Оказывается, я не укладываюсь во время.
Нет, все-таки уложилась.
Потом мы работали со щетками по Фридл. Это задание тоже давным-давно пережито, и я работаю спокойно. Рисую быстро — Лена предлагает слепить из глины. Леплю. Закончив, ухожу мыть руки. Встречаю Лену.
— Слепила? Пойдем посмотрим.
Моя злополучная щетка, не очищенная от глины, валяется в углу вместе с вылепленной.
— Тут постамента не хватает. Уважать надо предмет, натуру уважать…
Неуверенно пытаюсь что-то поправить. Уважения к щетке у меня действительно нет — мне неинтересно, я только честно выполняю задание, не впуская его внутрь (там и так тесно, как в аквариуме с омарами).

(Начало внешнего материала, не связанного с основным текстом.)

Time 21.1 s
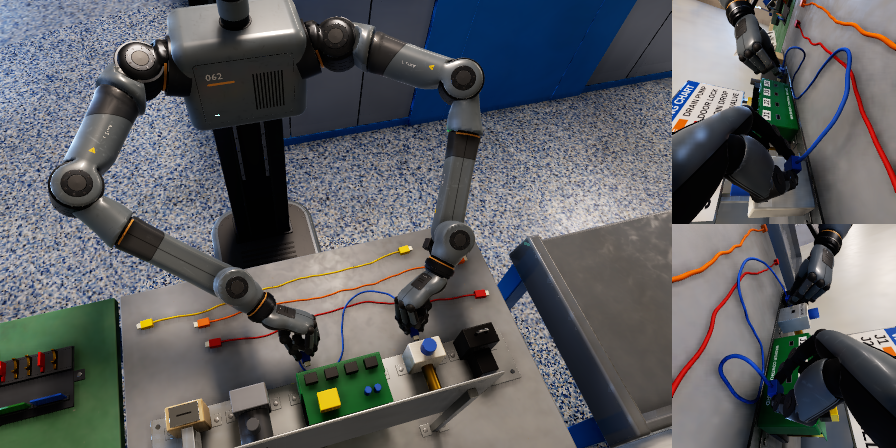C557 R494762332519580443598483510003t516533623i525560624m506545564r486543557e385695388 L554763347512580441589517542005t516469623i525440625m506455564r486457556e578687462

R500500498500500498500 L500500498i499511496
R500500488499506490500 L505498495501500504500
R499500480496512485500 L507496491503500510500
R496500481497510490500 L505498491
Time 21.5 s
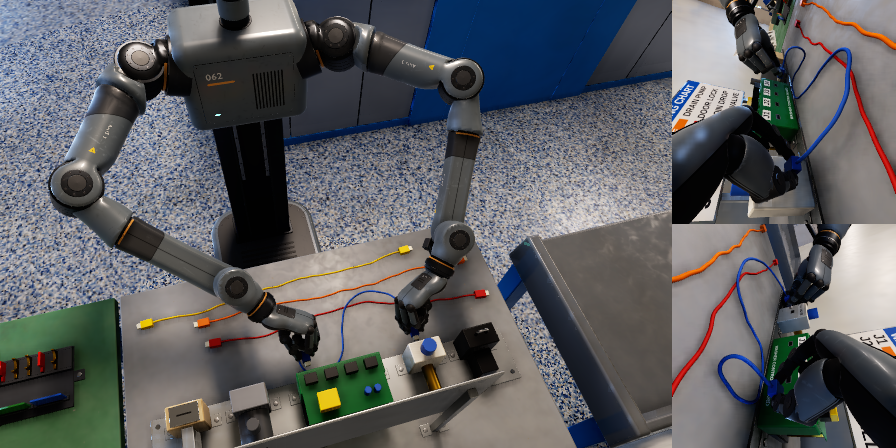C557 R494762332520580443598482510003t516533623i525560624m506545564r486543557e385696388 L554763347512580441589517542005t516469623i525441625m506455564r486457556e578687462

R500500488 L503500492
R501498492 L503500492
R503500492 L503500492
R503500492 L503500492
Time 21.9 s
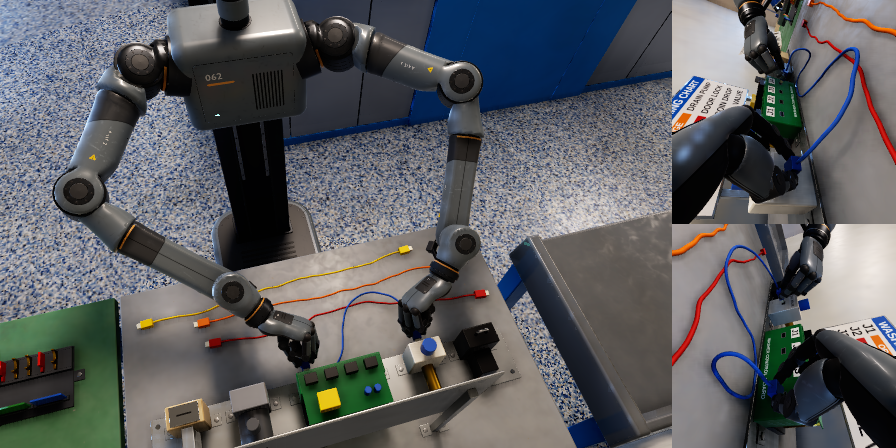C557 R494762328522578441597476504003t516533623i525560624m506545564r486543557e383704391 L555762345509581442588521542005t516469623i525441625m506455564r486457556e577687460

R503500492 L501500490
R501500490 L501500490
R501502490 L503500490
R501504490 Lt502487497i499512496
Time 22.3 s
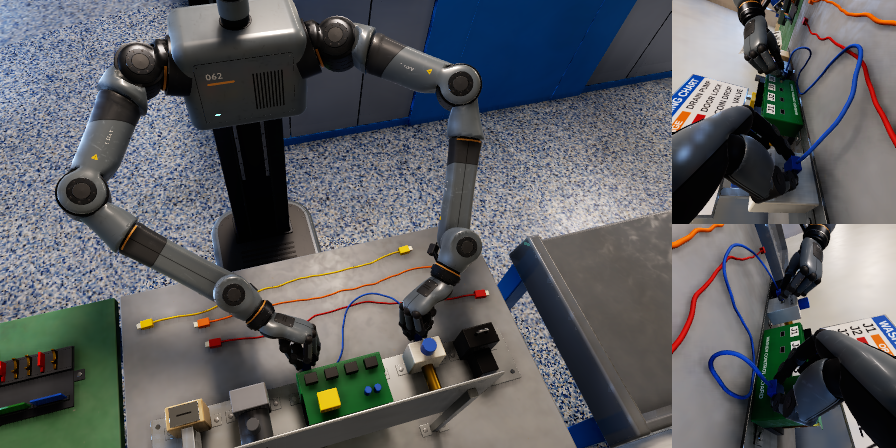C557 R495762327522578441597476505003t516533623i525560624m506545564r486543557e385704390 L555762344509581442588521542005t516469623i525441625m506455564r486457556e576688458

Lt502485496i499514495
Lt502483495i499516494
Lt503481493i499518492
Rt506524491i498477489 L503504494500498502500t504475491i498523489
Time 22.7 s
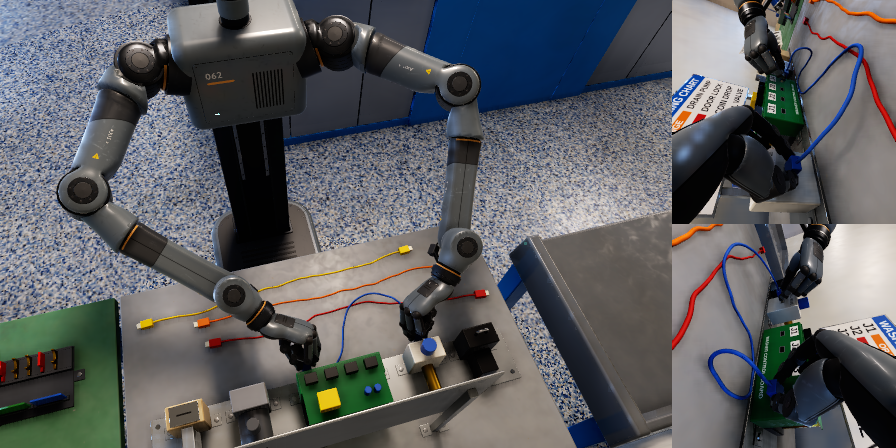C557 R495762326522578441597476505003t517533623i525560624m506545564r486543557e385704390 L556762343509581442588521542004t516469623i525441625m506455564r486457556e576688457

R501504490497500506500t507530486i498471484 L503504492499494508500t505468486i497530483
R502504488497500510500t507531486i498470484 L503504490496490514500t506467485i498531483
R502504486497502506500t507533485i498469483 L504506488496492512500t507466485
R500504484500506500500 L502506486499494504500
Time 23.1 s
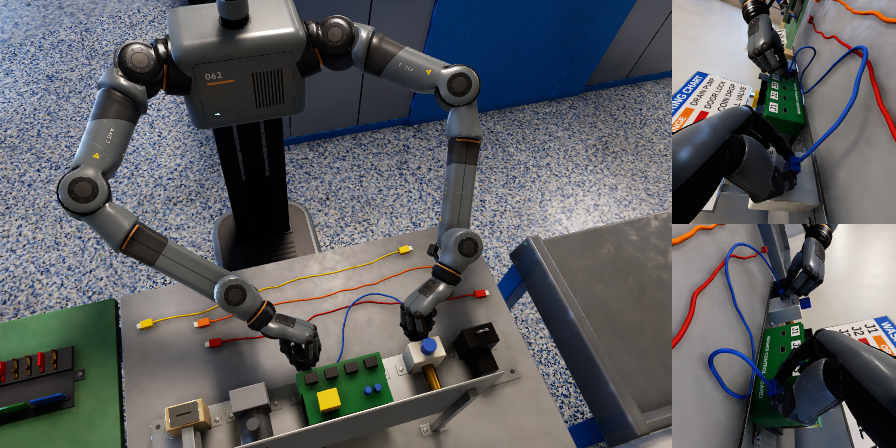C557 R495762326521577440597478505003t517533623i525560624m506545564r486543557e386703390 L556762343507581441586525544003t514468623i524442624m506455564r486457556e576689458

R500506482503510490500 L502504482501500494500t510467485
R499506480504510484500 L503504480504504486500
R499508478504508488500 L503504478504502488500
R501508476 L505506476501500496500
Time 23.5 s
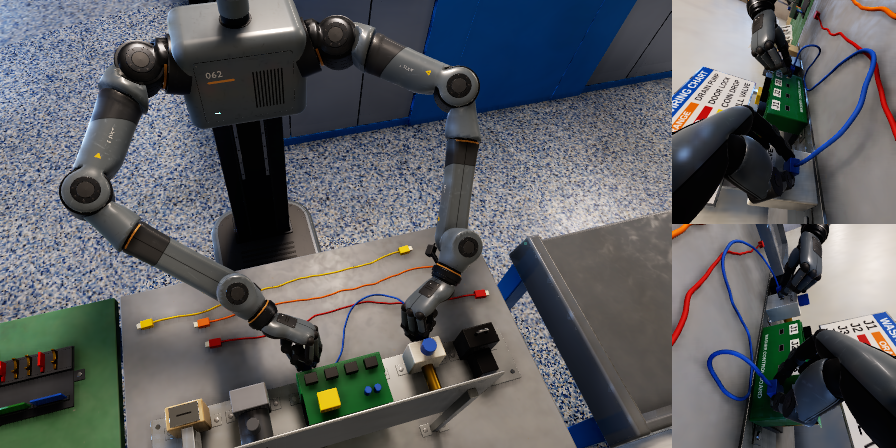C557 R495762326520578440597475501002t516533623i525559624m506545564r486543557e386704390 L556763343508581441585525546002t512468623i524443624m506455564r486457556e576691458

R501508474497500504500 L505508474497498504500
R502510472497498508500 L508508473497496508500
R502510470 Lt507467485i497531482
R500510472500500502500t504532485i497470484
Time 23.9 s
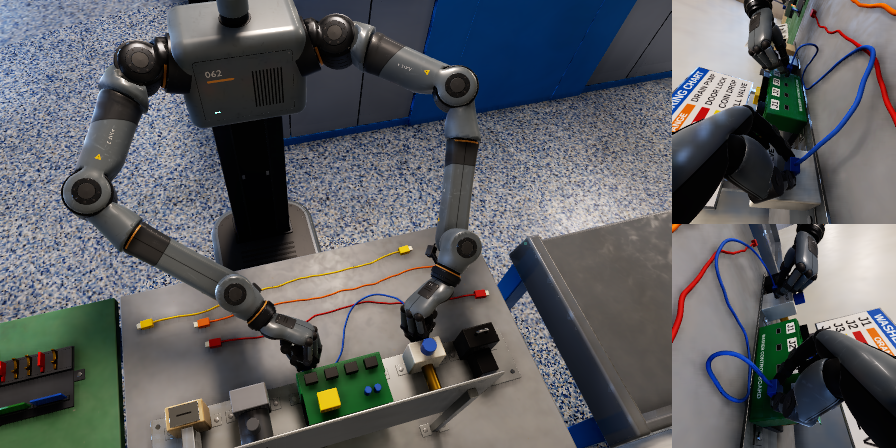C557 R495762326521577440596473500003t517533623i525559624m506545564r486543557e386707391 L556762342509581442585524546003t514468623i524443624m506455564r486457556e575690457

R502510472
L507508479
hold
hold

— Подожди, не трогай. Смотри! — и Лена начинает лепить.
Впиваюсь глазами в ее пальцы, пытаюсь поймать каждое движение. («Так смотрят, запоминая», — снова проносится в голове.)
— Теперь пролепи низ — и будет хорошо.
Пролепливаю, думая о чем-то совсем другом.

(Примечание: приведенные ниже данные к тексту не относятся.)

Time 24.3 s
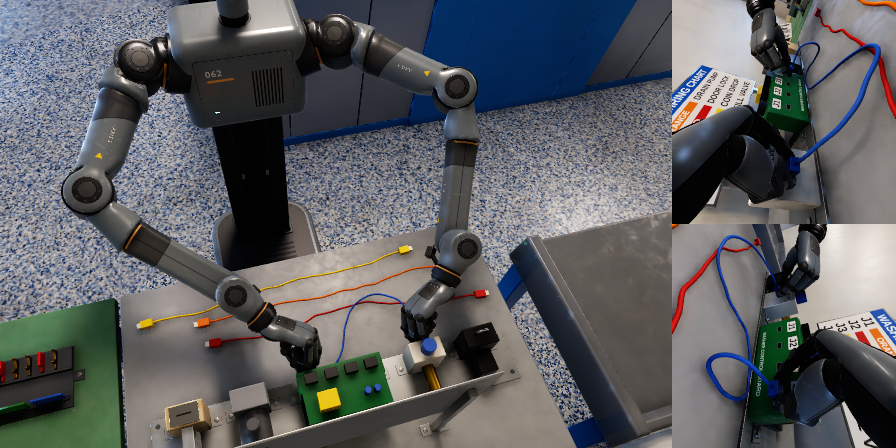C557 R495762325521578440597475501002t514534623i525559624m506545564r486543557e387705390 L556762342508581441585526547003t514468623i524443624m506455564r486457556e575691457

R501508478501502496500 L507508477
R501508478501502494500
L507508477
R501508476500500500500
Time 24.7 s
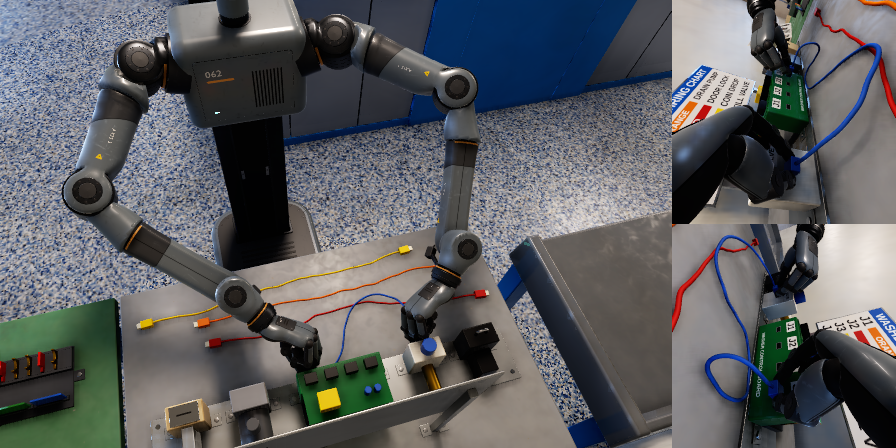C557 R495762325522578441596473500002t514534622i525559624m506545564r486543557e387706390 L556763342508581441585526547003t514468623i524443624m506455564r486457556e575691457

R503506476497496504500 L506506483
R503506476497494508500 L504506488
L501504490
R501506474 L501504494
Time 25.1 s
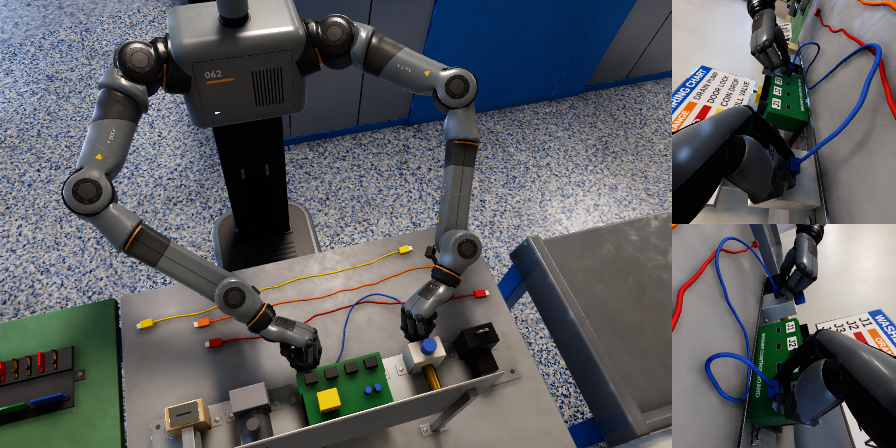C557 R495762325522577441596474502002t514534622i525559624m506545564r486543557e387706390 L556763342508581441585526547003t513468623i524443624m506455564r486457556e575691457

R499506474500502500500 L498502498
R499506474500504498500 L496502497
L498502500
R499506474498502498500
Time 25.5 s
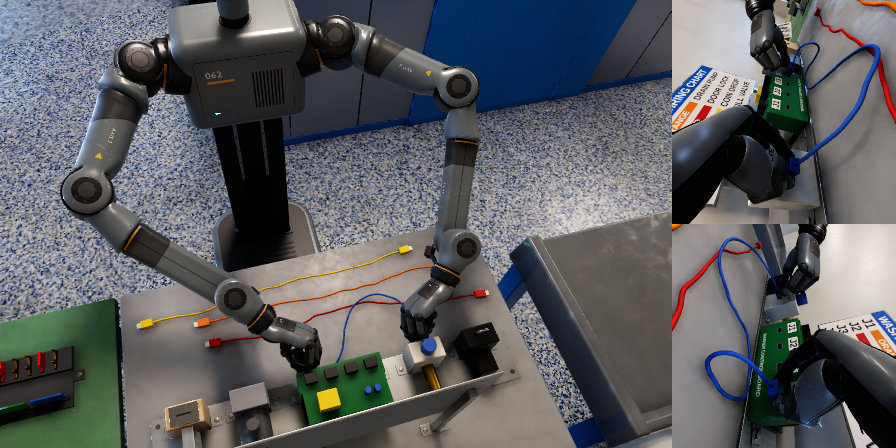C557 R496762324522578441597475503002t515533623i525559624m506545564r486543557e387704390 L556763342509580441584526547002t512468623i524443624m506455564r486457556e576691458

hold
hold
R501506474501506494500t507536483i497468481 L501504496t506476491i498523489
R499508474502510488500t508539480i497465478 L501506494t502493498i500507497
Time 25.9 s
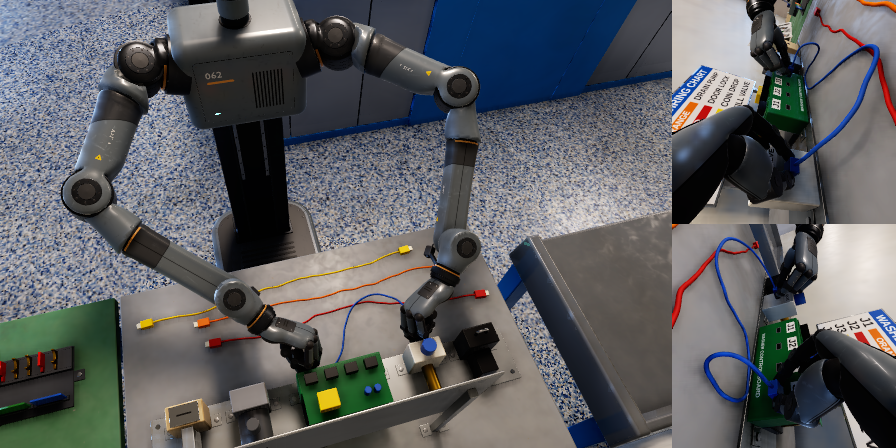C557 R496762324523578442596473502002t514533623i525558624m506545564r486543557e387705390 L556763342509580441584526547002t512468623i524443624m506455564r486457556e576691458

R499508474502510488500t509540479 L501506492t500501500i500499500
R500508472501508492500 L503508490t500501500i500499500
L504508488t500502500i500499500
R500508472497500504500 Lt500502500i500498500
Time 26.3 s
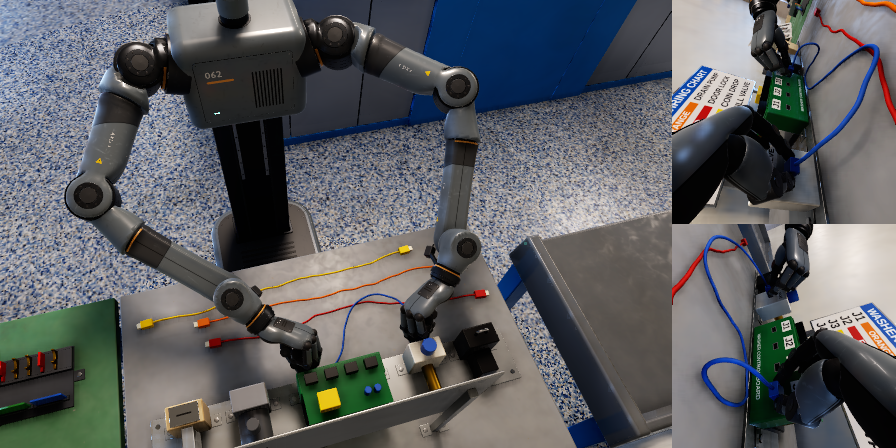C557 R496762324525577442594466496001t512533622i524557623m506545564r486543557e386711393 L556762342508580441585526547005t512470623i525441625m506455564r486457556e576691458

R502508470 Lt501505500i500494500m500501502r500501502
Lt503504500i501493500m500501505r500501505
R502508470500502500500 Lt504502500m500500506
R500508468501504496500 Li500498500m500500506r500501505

Закончив, беру папку с терезинскими рисунками и сажусь на пол смотреть.
В перерыве Юлька уговаривает пойти всем вместе в суши-бар около лицея. Утро семинара меня не вымотало — могу и пойти.

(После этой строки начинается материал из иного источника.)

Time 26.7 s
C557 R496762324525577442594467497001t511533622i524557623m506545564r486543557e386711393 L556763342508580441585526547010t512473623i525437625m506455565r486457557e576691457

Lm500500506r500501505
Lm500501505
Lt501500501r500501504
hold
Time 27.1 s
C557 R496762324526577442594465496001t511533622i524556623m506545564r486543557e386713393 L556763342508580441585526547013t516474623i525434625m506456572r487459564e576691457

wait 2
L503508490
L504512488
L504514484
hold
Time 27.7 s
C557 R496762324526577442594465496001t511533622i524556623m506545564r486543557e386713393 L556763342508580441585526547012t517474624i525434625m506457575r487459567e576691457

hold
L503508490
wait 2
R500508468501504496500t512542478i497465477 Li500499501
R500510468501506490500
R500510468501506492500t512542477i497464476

Вторая половина дня суматошная и нервная. Говорили о детских рисунках, вручали дипломы, делали театр вещей: в группах выкладывали натюрморт, рисовали его, а потом изображали пантомимой отношения между предметами. Лиза выбрала себе потрясающую лейку. Вообще забавно, когда каждому надо найти вещь, похожую на него.
В какой-то момент в коридоре натыкаюсь на Маню, замотанную в рыжую тряпку.
— Ты кто?
— А что, не видно? Я катушка.
С хохотом доводим ее образ до ума (или до абсурда?): вдеваем в картонную иголку проволочную нитку с узелком на конце, заматываем колени в еще одну тряпку, ставим в ведро, надеваем на голову голубой тазик и с этим тазиком отправляем на импровизированную сцену. Кому веселее всех — самой Мане, мне или зрителям — неизвестно.
Все разыгрывают миниатюры. Потом Лена вспоминает, что мы делали эти два дня, и возвращается к детским рисункам.
Когда она рассказывает о том, как выжившая сестра Сони Шпицевой готовила курицу для «гостьи из Израиля», я вдруг понимаю что-то, что давно уже не давало мне покоя и что сама Лена в одном из Юлькиных роликов выразила четырьмя словами: «А на что обижаться?» И все становится на свои места. <…>
И вечером мы идем пить «Маргариту». И замечательная Маня по-итальянски просит отпугиватель для комаров (или как это по-русски называется?). Я снова пытаюсь нарисовать Лену. Я знаю каждую морщинку на ее лице — и все равно не могу нарисовать. А зачем рисовать? Куда лучше просто сидеть рядом, и слушать, и смотреть, и думать… Ведь скоро уже ничего не будет — только воспоминание. Когда рисуешь — запоминаешь части. А я хочу запомнить все».